How Money & Banking Work (& why they're broken today) - Lyn Alden
TLDR published · watch on youtube ↗
The global financial system is currently broken, characterized by over 160 currencies that persistently dilute the savings and wages of the public to benefit corporate interests and government officials. This centralization, driven by technological evolution and fractional reserve banking, has created an unstable system of debt and hidden taxation that hampers individual financial autonomy.
Chapters
Chapter 1: Broken Money Intro
- Most of the world's 160+ currencies are designed to inflate, invisibly siphoning value from public savings to concentrated elite interests.
- Central banks prioritize price increases over stability, undermining the fundamental role of money as a reliable store of value.

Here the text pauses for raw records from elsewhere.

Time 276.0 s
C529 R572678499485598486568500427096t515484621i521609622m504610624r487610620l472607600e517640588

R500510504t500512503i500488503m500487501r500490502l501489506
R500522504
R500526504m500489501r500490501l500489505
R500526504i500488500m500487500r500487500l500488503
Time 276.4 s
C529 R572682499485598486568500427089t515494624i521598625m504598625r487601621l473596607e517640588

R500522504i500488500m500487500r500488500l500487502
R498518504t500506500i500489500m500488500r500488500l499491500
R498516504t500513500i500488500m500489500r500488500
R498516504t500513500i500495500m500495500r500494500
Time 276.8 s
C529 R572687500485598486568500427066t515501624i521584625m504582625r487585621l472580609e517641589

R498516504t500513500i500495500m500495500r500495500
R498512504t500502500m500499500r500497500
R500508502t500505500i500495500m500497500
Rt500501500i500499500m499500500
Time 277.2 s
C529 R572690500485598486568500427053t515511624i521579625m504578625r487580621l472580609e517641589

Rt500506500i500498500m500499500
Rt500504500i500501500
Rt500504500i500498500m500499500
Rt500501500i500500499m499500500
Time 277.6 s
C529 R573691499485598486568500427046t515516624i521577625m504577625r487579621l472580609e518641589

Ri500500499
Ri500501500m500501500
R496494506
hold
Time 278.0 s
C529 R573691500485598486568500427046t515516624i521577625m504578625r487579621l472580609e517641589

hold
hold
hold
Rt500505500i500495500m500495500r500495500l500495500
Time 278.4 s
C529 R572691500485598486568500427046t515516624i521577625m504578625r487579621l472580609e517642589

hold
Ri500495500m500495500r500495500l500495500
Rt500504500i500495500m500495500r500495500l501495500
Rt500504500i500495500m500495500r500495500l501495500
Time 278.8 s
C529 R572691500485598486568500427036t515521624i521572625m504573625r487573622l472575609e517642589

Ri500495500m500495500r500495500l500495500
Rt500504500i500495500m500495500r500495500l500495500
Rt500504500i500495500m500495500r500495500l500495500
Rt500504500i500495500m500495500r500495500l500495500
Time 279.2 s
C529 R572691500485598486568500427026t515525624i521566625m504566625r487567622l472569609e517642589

- Financial systems are often opaque, favoring those with proximity to money creation while leaving the public to deal with debt and polarization.
Chapter 2: What is Money?
- Money evolved from inefficient barter systems to commodity-based money (like shell beads, gold, and silver) to solve for portability, durability, and scarcity.
- Credit systems emerged to manage transactions, acting as a "social ledger" that relies on trust or authority.
- Ultimately, money is a ledger for payments and savings, traditionally governed either by natural laws (commodity money) or human agreements (credit).
Chapter 3: The Rise of Banking
- Banking evolved from medieval systems like hawala to modern fractional reserve banking, which creates economic efficiency but introduces systemic risk.
- Full reserve banking offers stability by matching asset durations, but modern history has favored fractional reserve systems prone to catastrophic failure.
- Central banks were established to act as backstops for these fragile systems, often resorting to currency devaluation when reserves cannot cover the excessive claims created by bank lending.
Chapter 4: The Global Financial System
- The international gold standard (1871–1914) unified trade until war-time spending and debt led to the abandonment of gold backing.
- The Bretton Woods era and the subsequent Petrodollar system cemented the US dollar's role as the global reserve currency, creating a system of deep reliance on US monetary policy.
- These transitions consistently moved toward more abstraction, allowing governments to print money without the limitations of physical gold reserves.
Chapter 5: Centralization & Abstraction
- Technological advancements like the telegraph enabled global financial connectivity but simultaneously centralized power in the hands of central banks.
- Currency instability is rampant; many nations face persistent high inflation or hyperinflation, trapping citizens in cycles of devaluation.
- Negative interest rates and massive debt expansion by wealthy nations demonstrate how current systems invert incentives and erode the purchasing power of the average citizen.
Chapter 6: Open-Source Money
- Bitcoin provides an alternative to the broken, centralized fiat model by offering a permissionless, decentralized, and open-source digital ledger.
- Through proof-of-work, Bitcoin solves the speed-gap between transactions and settlements without requiring a central intermediary or credit-based trust.
- The future presents a fork: either increased state control through Central Bank Digital Currencies (CBDCs) or a shift toward decentralized, deflationary money that empowers individuals across borders.